Assurances IARD et Vie : quelles analyses faites-vous des différentes offres sur nos marchés ?
Qu’il s’agisse des assurances IARD et VIE, les offres traduites par les produits vendus restent toujours une photocopie des produits coloniaux, l’assurance est restée coloniale avec des conditions de souscription coloniales. On reste très peu créatif et inventif, même si aujourd’hui on a tendance à se rapprocher davantage des besoins de la population par la création de produits de microassurance. Je crois qu’il faut réinventer et repenser l’assurance suivant nos contextes africains.

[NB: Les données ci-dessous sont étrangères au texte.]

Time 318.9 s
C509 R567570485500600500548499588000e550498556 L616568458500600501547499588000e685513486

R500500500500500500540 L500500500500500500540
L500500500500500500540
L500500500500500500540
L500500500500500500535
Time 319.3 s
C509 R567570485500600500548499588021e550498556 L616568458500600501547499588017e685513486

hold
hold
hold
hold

Il faut qu’on en arrive à un moment où tout le monde soit concerné par l’assurance, je veux parler d’une assurance universelle. L’assurance doit être dans le vécu quotidien. Aujourd’hui tout le monde a un portable ; mais tout le monde n’a pas la sécurité et pourtant on oublie que c’est la sécurité qui permet de vivre sereinement et poursuivre ses activités. En définitive, les produits d’assurances doivent être adaptés aux besoins des consommateurs.
Pensez-vous en tant que courtier que le consommateur s’en sort aujourd’hui avec plus de bénéfice qu’il y a quelques années ?

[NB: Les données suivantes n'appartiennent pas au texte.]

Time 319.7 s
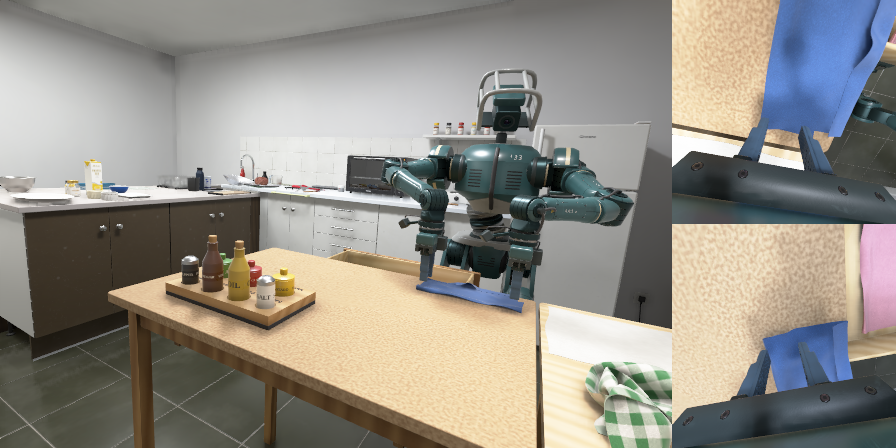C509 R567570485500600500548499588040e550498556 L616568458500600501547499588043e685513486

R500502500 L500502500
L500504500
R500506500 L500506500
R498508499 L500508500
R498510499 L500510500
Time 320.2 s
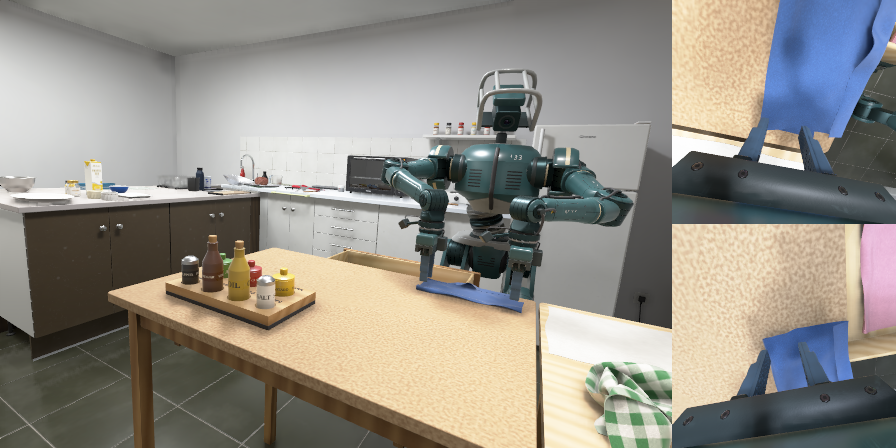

La réponse ne peut être tranchée. Certainement oui, si le consommateur d’assurances, pour souscrire à son assurance, a le réflexe de requérir les services d’un courtier. Il a tout à gagner; il sera assuré à moindre coût avec des garanties adéquates et bénéficiera de l’assistance du courtier pour une prompte indemnisation en cas de sinistre. Et tout cela, gratuitement ! En revanche, il n’aura aucun bénéfice, en s’adressant directement à un Assureur, bien au contraire, il court tout droit vers la perte.
Quels sont, selon vous, les défis et les perspectives de l’activité d’assurances dans la zone CIMA ?
En vous énumérant les défis, vous pouvez certainement y déceler les perspectives. Les défis sont les mêmes dans la zone et regardent les consommateurs, les compagnies d’assurances et l’Etat.
S’agissant du consommateur, il faut qu’il ait le réflexe de l’assurance, de la sécurité en se protégeant et en protégeant son patrimoine ou sa responsabilité vis-à-vis des tiers. Il faut qu’il soit conscient de ses limites dans le cadre de la souscription des contrats et qu’il requiert les services d’un courtier qui est toujours présent pour l’accompagner gratuitement.
S’agissant des compagnies d’assurances, il faut qu’elles créent (nous ne le répèterons jamais assez) des produits adaptés aux besoins des consommateurs. Il faut qu’elles communiquent suffisamment avec les preneurs d’assurances sur la nécessité de s’assurer, et surtout qu’elles règlent rapidement les sinistres.
Enfin, l’Etat quant à lui doit créer un cadre favorable pour l’exercice des activités d’assurances pour une meilleure protection des assurés, et victimes (contrôle de l’effectivité des assurances obligatoires auto, facultés maritimes…) et la suppression de certaines taxes d’assurances pour inciter à la consommation (6% en assurance santé). L’Etat doit par ailleurs veiller à l’assainissement du marché du courtage d’assurance pour un meilleur développement de tout le marché d’assurance.